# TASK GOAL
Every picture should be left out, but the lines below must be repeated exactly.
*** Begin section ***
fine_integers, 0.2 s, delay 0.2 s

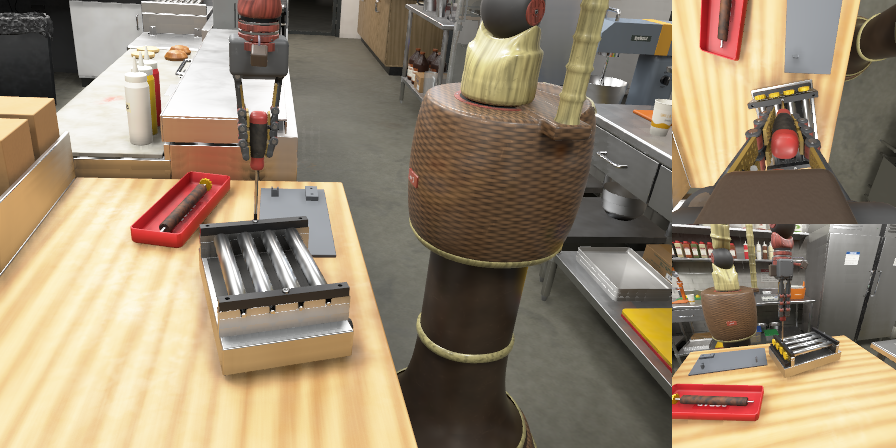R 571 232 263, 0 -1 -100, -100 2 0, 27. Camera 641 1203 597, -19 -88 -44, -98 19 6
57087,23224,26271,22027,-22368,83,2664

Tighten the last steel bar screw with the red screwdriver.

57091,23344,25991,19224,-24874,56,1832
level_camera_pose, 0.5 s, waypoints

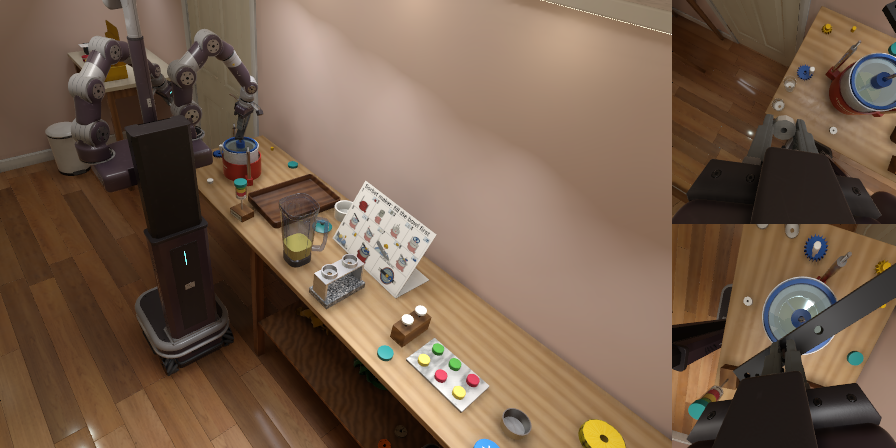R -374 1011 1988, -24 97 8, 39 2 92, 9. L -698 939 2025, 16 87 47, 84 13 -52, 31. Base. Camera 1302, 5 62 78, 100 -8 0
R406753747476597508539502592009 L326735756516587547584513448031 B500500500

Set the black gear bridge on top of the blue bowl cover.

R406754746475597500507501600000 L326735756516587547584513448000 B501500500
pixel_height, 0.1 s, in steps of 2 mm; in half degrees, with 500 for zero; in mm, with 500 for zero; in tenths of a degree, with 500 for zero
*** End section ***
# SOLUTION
fine_integers, 0.2 s, delay 0.2 s

R 571 232 263, 0 -1 -100, -100 2 0, 27. Camera 641 1203 597, -19 -88 -44, -98 19 6
57087,23224,26271,22027,-22368,83,2664

Tighten the last steel bar screw with the red screwdriver.

57091,23344,25991,19224,-24874,56,1832
level_camera_pose, 0.5 s, waypoints

R -374 1011 1988, -24 97 8, 39 2 92, 9. L -698 939 2025, 16 87 47, 84 13 -52, 31. Base. Camera 1302, 5 62 78, 100 -8 0
R406753747476597508539502592009 L326735756516587547584513448031 B500500500

Set the black gear bridge on top of the blue bowl cover.

R406754746475597500507501600000 L326735756516587547584513448000 B501500500
pixel_height, 0.1 s, in steps of 2 mm; in half degrees, with 500 for zero; in mm, with 500 for zero; in tenths of a degree, with 500 for zero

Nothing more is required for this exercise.